[PAST EVENT] 2014 Cutler Lecture: "How to Do Things With Marriage" by Professor Kenji Yoshino

January 29, 2014
3:30pm - 5pm
Law School, Room 127
613 S Henry St
Williamsburg, VA 23185Map this location
In his classic work "How to Do Things With Words," the philosopher of language J.L. Austin drew a distinction between two kinds of speech -- "constative" and "performative." Constative speech describes objects already in existence. When I say "The bull is the field," we presume the bull and field predate my speech. The question to ask about constative speech is whether it is true or false. Performative speech, in contrast, describes objects that are called into being by the words themselves. When I say "I warn you," "I promise you," or "I bet you," we presume that the warning, promise, and bet are conjured by the words themselves. The question to ask about performative speech is whether it is efficacious -- that is, whether the correct conditions obtained to make the speech "fire" rather than "misfire." Austin later goes on to blur this distinction. However, for heuristic purposes, I retain his original distinction to illuminate the same-sex marriage debate.

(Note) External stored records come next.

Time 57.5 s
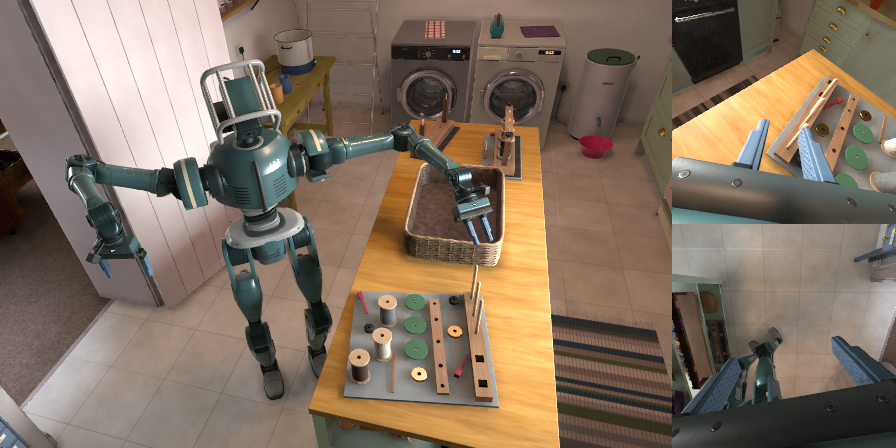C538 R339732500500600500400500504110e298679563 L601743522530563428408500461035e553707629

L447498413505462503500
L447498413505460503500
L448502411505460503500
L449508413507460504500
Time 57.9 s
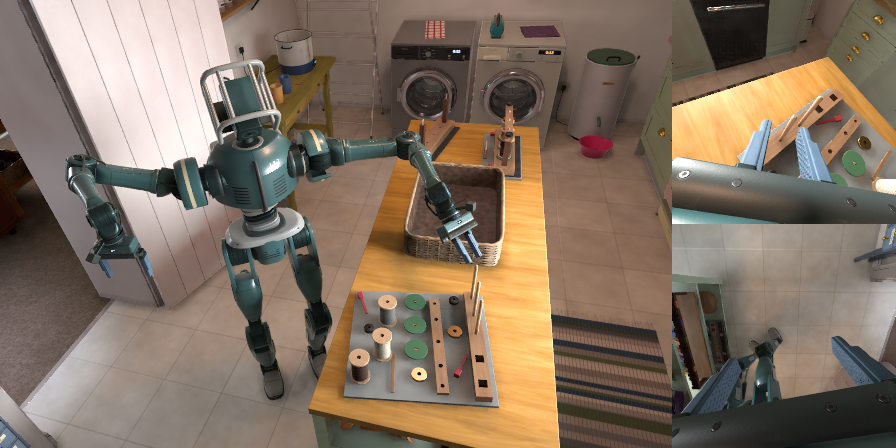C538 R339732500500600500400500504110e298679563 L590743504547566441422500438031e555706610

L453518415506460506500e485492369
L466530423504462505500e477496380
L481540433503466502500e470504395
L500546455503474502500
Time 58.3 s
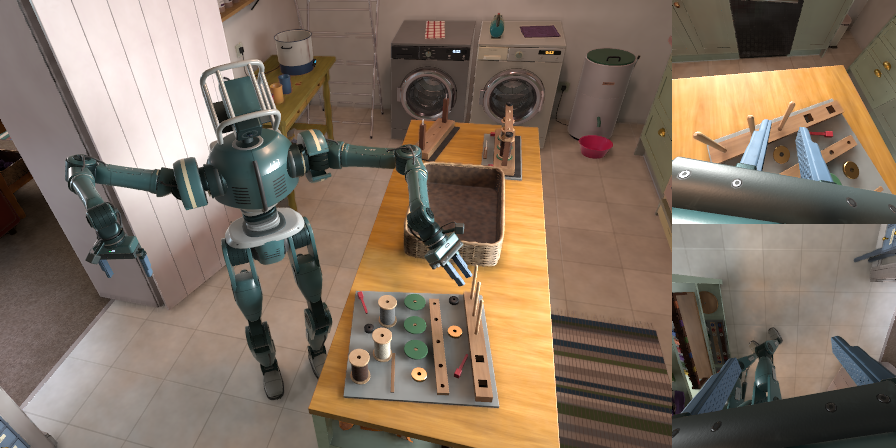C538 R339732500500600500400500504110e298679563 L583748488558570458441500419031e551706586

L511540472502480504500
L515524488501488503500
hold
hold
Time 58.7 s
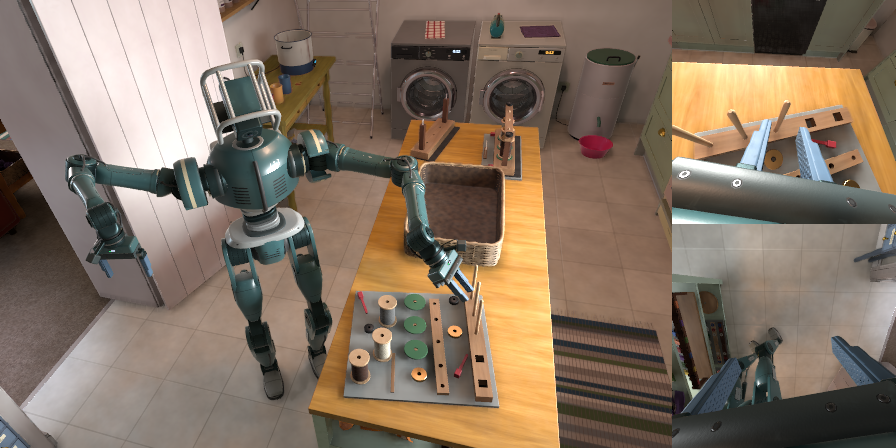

Austin's distinction underscores one important way in which opponents and proponents of same-sex marriage speak past one another. Some opponents believe that the word "marriage" describes an entity that predates language, while some proponents believe that the word calls the entity into being. Those who take the constative view often place "same-sex marriage" or same-sex "marriage" in quotation marks. They are not being snide; rather, they are expressing a view that legal recognition of such relationships simply misdescribe marriage. "True" marriage, as they often describe it, is an institution that predated the law; the law has only the power to describe or misdescribe it. In contrast, those who take the performative view believe that same-sex marriage is called into being once a proper governmental entity has uttered some version of the following -- "It is hereby ordered that same-sex marriages are legal." The question to ask is not whether the utterance was "true" or not, but rather whether it was "efficacious."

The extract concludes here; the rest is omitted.